Tuesday, June 22, 2010

EASY, SIMPLE, SPONTANEOUS

“A little consideration of what takes place around us every day would show us, that a higher law than that of our will regulates events; that our painful labors are unnecessary, and fruitless; that only in our easy, simple, spontaneous action are we strong, and by contenting ourselves with obedience we become divine.”
-- Ralph Waldo Emerson, “Spiritual Laws”

My dad used to tell me that will power is all that is needed to achieve success, but now, after four decades as a teacher, I actually wish I had less will power, for it sometimes impedes the teaching and learning in my classroom.
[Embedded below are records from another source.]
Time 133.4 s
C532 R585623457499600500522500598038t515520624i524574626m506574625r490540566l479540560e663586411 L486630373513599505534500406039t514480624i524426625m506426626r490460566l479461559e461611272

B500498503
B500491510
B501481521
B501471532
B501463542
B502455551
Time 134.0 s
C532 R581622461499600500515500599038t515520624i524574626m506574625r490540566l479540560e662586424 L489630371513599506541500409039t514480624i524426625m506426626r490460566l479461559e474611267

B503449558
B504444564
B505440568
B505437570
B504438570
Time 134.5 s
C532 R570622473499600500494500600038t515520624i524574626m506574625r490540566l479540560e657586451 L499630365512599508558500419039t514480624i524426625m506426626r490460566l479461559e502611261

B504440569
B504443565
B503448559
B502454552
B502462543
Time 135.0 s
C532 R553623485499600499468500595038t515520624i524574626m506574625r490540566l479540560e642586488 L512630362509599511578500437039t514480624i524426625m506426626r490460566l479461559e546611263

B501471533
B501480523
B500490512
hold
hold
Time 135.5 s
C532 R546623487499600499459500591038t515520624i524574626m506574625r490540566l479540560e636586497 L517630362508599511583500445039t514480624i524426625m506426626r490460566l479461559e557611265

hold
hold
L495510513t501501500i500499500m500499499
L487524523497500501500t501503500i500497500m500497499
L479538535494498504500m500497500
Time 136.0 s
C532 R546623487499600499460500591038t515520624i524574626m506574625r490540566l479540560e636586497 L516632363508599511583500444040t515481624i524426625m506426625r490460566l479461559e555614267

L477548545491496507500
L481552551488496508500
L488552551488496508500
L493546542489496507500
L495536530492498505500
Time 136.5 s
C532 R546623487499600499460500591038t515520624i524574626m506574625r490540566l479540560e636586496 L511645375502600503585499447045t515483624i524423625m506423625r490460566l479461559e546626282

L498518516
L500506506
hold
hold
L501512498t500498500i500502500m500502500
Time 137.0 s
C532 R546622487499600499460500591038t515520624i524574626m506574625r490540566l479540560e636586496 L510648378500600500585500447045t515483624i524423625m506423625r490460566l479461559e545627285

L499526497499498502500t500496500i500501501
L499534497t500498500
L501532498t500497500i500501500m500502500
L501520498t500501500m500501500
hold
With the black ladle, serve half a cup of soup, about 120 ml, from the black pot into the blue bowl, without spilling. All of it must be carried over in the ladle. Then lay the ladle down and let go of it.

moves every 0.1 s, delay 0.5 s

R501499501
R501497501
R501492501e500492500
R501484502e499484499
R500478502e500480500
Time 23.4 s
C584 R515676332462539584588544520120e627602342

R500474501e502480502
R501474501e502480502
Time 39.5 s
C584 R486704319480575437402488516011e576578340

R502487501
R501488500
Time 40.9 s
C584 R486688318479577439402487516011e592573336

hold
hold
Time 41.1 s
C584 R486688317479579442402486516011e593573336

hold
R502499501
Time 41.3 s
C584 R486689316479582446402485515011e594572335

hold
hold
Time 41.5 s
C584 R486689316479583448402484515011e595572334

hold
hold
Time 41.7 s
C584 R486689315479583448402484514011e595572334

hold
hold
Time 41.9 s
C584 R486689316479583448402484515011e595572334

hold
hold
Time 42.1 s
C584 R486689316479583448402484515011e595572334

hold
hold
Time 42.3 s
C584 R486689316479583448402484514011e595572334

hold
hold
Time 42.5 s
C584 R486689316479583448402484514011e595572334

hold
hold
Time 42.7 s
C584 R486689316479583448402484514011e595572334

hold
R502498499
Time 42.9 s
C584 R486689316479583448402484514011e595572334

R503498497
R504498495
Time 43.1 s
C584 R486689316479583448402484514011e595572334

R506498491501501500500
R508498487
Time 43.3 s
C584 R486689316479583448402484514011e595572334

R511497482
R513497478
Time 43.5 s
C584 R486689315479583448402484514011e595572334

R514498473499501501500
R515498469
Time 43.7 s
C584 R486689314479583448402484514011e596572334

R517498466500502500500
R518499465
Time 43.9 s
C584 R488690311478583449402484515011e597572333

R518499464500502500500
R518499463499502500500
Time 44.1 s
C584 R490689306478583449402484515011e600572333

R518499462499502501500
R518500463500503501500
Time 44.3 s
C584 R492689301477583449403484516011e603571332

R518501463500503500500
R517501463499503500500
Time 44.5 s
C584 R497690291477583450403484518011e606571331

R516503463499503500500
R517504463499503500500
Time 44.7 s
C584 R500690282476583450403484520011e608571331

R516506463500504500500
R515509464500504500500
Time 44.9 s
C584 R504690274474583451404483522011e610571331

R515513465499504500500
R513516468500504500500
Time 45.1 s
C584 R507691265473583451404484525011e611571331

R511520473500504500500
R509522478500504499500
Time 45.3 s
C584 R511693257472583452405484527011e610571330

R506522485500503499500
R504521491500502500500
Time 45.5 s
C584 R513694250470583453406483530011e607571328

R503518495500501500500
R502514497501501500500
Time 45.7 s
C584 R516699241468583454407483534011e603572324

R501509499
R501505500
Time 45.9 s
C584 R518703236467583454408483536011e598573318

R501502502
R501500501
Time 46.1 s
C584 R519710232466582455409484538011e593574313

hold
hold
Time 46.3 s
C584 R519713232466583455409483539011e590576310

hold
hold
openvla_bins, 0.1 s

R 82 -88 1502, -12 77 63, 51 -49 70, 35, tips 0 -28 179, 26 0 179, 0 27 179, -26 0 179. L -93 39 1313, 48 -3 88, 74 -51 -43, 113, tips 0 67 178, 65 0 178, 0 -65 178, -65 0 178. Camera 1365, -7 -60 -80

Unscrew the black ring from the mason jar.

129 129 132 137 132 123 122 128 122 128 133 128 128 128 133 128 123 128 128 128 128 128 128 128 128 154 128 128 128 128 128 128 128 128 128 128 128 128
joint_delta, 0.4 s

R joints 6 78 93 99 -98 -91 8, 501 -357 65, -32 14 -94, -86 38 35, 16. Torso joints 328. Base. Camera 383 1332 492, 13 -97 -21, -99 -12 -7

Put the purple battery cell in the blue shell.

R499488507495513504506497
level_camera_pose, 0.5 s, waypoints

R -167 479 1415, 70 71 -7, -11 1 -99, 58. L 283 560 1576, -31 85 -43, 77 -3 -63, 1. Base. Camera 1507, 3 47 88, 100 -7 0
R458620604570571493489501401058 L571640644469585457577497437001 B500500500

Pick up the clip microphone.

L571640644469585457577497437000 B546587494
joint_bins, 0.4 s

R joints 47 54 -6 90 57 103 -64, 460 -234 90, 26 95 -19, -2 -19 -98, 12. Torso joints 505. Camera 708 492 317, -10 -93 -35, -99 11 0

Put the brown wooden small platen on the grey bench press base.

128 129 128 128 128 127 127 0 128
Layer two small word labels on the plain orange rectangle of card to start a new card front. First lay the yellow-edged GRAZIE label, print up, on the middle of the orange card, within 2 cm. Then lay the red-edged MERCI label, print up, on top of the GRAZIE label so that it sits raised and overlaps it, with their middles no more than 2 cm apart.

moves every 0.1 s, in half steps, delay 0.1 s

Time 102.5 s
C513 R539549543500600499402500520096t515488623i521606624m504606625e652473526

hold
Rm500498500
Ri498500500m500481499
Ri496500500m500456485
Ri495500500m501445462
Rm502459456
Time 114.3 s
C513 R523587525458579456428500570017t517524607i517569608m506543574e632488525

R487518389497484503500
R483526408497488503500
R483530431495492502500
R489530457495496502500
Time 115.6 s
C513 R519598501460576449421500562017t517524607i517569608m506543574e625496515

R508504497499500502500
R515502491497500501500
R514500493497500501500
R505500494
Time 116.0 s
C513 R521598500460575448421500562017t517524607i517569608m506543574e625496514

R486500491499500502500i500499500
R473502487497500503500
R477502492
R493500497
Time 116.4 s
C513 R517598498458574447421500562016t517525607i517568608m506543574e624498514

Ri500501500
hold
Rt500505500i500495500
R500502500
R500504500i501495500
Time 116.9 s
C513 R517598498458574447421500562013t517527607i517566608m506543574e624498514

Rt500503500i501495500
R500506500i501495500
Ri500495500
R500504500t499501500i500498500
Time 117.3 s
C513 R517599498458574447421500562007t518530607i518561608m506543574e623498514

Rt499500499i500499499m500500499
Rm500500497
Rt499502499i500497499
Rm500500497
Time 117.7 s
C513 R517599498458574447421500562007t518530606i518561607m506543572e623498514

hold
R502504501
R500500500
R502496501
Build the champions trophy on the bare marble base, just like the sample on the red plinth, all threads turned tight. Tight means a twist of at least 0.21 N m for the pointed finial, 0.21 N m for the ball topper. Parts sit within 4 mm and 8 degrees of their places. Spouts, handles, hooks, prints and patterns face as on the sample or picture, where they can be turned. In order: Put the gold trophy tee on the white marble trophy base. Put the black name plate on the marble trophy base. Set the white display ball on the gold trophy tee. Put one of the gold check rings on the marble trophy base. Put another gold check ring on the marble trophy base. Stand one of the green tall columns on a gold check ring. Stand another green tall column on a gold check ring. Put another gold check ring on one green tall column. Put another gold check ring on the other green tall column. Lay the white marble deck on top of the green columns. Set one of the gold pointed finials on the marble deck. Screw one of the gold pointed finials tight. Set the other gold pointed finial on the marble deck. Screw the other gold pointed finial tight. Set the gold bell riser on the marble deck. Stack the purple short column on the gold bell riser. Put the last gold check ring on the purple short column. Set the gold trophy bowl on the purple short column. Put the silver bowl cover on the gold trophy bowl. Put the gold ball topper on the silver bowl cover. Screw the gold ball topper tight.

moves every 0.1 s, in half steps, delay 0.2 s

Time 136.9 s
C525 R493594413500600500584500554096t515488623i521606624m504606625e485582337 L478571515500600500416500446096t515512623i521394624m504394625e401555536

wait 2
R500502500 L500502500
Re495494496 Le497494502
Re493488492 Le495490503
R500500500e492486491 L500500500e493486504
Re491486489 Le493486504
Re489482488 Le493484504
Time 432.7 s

I am not a church-going person, but, like Emerson, I have the feeling that a far greater power than my paltry will is operating among my students and me. My “painful labors” to be the best teacher I can possibly be seem strangely insignificant when compared to the other far more impressive and immeasurable forces that circulate through my classroom each day. I’m like a tiny swimmer using all my theories and lesson plans and goals and objectives to battle upstream in a river, when the sensible option would be to relax and float where the strong, smooth-flowing currents of learning take my students and me. Of course, like a serious swimmer, I must train and prepare myself for each day’s work in the classroom, but I must also remember to let the “river” – the universal and ever-present power of learning -- do the major share of the work. It’s a widespread and magnificent river, and no teacher should have the foolishness or willfulness to think he can do better than respectfully and gracefully follow where it leads. To a well-trained and wise swimmer, swimming in even the most formidable currents is “easy, simple, [and] spontaneous”, and so it should be in English class.